Barbarella (Vadim, 1968) 1/10

Who seduces an angel? Who strips in space? Who conveys love by hand? Who gives up the pill? Who takes sex into outer space? Who's the girl of the 21st century? Who nearly dies of pleasure? (Promotional Tagline)

In April, 1968 director Stanley Kubrick released 2001: A Space Odyssey: an ingenious blend of celestial special effects and avant-garde narrative constructs. Planned and constructed over a number of years, the film's meticulous visuals are still some of the most remarkable and durable creations ever captured on celluloid. Time has fared well for Kubrick's creation. Six months later, another noted sci-fi film was released. Yet, unlike Kubrick's futuristic vision, time has not been kind to Roger Vadim's 1968 film Barbarella. In fact, time has been rather spiteful.

For all her successive achievements in films such as Sydney Pollack's They Shoot Horses, Don't They?, Alan J. Pakula's Klute and Hal Ashby's Coming Home, Jane Fonda has never been able to live down her most infamous performance as the title character in her then-husband Roger Vadim's 1968 film Barbarella. When recently asked where her head was when she agreed to play the title role of Jean Claude Forest's adult graphic novel, Fonda responded "I don't know- up my armpit."

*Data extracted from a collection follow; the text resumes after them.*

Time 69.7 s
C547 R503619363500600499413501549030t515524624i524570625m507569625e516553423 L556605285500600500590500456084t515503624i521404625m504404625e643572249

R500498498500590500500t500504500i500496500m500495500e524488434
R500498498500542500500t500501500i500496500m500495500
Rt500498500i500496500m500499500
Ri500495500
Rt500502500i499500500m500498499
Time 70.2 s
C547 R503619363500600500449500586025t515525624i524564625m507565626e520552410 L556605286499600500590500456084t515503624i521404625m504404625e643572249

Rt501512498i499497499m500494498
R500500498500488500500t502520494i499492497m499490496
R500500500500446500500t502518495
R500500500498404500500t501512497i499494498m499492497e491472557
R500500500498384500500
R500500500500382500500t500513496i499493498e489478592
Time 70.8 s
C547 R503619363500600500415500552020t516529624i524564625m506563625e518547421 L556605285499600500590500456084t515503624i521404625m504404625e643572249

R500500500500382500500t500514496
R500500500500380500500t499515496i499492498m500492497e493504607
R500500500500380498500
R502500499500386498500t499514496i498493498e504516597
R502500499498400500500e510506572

Barbarella is arguably Jane Fonda's filmic "Hanoi Jane" moment: an error in retrospect and a blight on her career. And while her outspoken political views and notorious photograph perched upon a North Vietnamese anti-aircraft gun still bewilderingly anger Vietnam veterans, Barbarella has somehow shockingly become her most famous role.

Directed by French filmmaker Roger Vadim, Barbarella must have been a Sixties teenage nerd's cinematic "wet dream:" a ridiculously campy and trashy softcore sci-fi spoof filled with sexual innuendo, entendres and psychedelic imagery; essentially a sexed-up Star Trek parked outside an intergalatic bordello-cum-opium den. In the film, Jane Fonda stars as Barbarella, a 41st century century agent for the Republic of Earth asked by the President of Earth to track down missing scientist Duran Duran (Milo O' Shea) who is threatening the peaceful balance of the galaxy.

To the tune of the film's catchy psychedelic-lounge soundtrack, Barbarella begins with the film's infamous zero gravity strip. It is here that Vadim outlines the limited perspectives of Barbarella: a tongue-in-cheek film of risque images and bawdy space humour. Yet, the imagery produced in Claude Renoir's cinematography is hardly sexy or humourous. Instead the film is often offensively backward with feminist activist Fonda surprisingly playing a character that is neither strong nor rounded.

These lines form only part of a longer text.